When Family Becomes an Idol (Part 2 of Rachel and Leah)

Description

Families are God’s plan and can reflect God’s beauty. But even good things like families, when they become more important than God, can become sinful.

What is the difference between cherishing our husband and children and making idols of them? We know both marriage and children are gifts from God and God absolutely delights in harmonious families (Psalm 133). Many of you are too young to know about the television show “Father Knows Best,” but in many ways it did illustrate the beauty of a harmonious family. WHAT COULD POSSIBLY BE WRONG WITH THAT?

Nothing. Families are God’s plan, God’s gift, and can reflect God’s beauty. Psalm 133 sings of the beauty of a harmonious family.

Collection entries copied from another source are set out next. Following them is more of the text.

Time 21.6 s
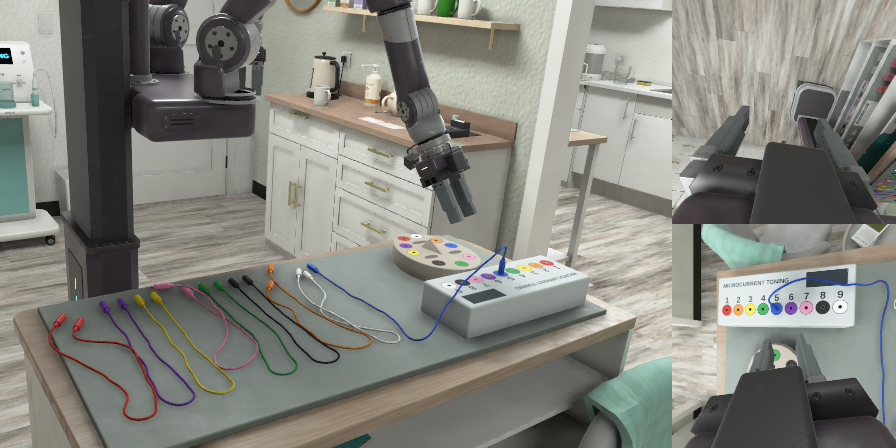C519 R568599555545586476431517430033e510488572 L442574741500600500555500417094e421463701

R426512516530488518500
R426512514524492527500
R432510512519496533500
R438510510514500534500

But even good things, when they become more important than God, when seen as the ultimate, can become sin. How clearly this can be seen in the lives of Leah and Rachel.

This is a challenging study, but this group is definitely up to it!

1. Read Genesis 29:21-30.

A. How is this incident a “deja vu” for the trickster Jacob? (See Genesis 27)

B. Put yourself in Leah’s place. How do you think she felt about her wedding night with Jacob? Did Jacob murmur Rachel’s name?

C. How do you think she felt about Jacob’s response in the morning?

D. Tim Keller said, “When you long for Rachel (something other than God to fulfill you), you always  wake up with Leah.” Share a time when you were sure something would fulfill you, you got it, and you were disappointed.

2. Read Genesis 29:31-35.

A. Meditate on verse 31. What does this tell you about God and His mercy? What does this mean to you? (Don’t go too fast through this one.)

B. List the names Leah gave her children and how the fourth son shows a change in her heart. Some of the godliest women I know have had hard marriages — unbelieving and difficult husbands. Like Leah, they woke up to realize that their hope was in God. And they pressed into Him, experiencing greater intimacy with Him.

C. Some of you have already seen that Judah was the son that was in the line to the Messiah. Reflect upon this.

3. Read Genesis 30.

A. What was Rachel’s “Rachel?” (What did she think she had to have to be fulfilled?)

B. Meditate on the name of her second son. What are some wrong reasons for having children? What are right reasons?

C. How can you know if you are too enmeshed with your children? What are some red flags?

D. What are some signs that you have a healthy relationship with your children?

E. What are some red flags that a local church may have elevated the family over Christ?

F. How do you see God’s mercy with Leah? With Rachel? What does this mean to you?

4. Meditate on Luke 14:25-27.

A. Is there a paraphrase or translation that helps you with this hard saying? If so, share it.

B. What do you think Jesus means by this?

C. How might this apply to your life?

5. Explain the difference between cherishing your husband and children and making idols of them. If you get this right, in practical ways, what would it look like?

6. Consider Genesis 31:19 and 31:33-35.

A. What happened here?

B. Leslie Williams writes: “Like Rachel, we hide our gods under our skirts, wondering why we are  not whole, why we are not reconciled to the God we profess.” Write a prayer here, confessing sin, asking for His power to have Christ, and Christ alone be your God.